Ambassador of Liberia to France
- In office November 2024 – present
- Appointed by: Joseph Boakai
- Preceded by: Geraldine Bass-Golokeh

Personal details
- Born: March 6, 1981 (age 45) Nimba County, Liberia
- Party: Liberty Party
- Alma mater: University of Liberia University of the Witwatersrand Durban University of Technology
- Occupation: Diplomat

= Teeko Tozay Yorlay =

Liberian diplomat

Teeko Tozay Yorlay also known as Teeko T. Yorlay (born March 6, 1981), is a Liberian diplomat. Since November 2024, he has served as Liberia’s Ambassador Extraordinary and Plenipotentiary to France and Permanent Delegate to UNESCO, with concurrent accreditation to Spain, Portugal, Greece, Switzerland, Cyprus, and Monaco. Prior to his appointment, he worked with the MONUSCO and the UN Departments of Political and Peacebuilding Affairs in New York. In Liberia, he previously held senior positions at the Internal Affairs Ministry, Ministry of Youth and Sports, and the Gender, Children and Social Protection Ministry.

== Early life and education ==
Yorlay was born on March 6, 1981, in Nimba County, Liberia.

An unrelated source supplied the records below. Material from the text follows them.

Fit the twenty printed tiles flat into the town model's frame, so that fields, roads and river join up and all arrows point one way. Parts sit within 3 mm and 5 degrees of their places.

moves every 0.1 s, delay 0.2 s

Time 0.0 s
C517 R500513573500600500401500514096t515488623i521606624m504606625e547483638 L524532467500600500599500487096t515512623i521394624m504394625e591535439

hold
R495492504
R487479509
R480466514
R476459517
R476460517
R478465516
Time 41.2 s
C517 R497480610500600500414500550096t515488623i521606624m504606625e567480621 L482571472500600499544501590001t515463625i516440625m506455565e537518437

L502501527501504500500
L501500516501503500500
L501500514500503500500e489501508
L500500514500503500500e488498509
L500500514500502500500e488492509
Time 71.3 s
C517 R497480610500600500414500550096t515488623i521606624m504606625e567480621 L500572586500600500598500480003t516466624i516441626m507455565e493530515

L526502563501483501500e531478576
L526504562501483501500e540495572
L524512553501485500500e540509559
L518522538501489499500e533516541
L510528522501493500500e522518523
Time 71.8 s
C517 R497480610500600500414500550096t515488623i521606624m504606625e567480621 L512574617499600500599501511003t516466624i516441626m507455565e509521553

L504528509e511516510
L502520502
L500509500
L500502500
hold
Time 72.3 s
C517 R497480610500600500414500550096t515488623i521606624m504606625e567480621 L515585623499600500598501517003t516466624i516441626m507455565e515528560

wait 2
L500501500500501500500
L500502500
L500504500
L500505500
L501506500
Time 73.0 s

He earned a Bachelor of Arts in Political Science from the University of Liberia in 2009, followed by a Master of Arts in International Relations in 2011 from the same institution. He later obtained a Postgraduate Diploma in Public and Development Sector Monitoring and Evaluation from the University of the Witwatersrand, South Africa in 2017, and completed a PhD in Management Sciences specializing in Public Administration-Peace Studies at the Durban University of Technology in 2023.

== Career ==
Yorlay served as a youth representative commissioner at Liberia Aids Commission from 2008 to 2012. In addition, he served as Assistant to the Liberia Minister of Internal Affairs from May 2010 to June 2012, where he oversaw local-government administration, policy, and project implementation. He was then appointed Assistant Superintendent of Nimba County until late 2014.

In early 2015, he briefly served as Assistant Minister for Youth Development, focusing on youth empowerment. He also served as national Vice Chairman of Liberty Party for a year from 2016. From December 2017 to May 2021, he assisted technically the Minister of Gender, Children and Social Protection. Yorlay served as Officer for Civil Affairs with MONUSCO in the DR Congo based in Goma from June 2021 to March 2023. He was subsequently promoted to Associate Political Affairs Officer at the UN Departments of Political and Peacebuilding Affairs based in New York, until October 2024.

== Diplomatic career ==
In December 2024, Yorlay was appointed as Ambassador Extraordinary and Plenipotentiary of Liberia to France. He is also accredited to Spain, Portugal, Greece, Switzerland, Cyprus, and Monaco and Permanent Delegation of Liberia to UNESCO.

== Disputes ==
In January 2025, Yorlay faced a brief court inquiry over allegations linked to social media activity in Liberia. The matter was resolved within 24 hours when the Monrovia City Court dismissed the case at the state’s request.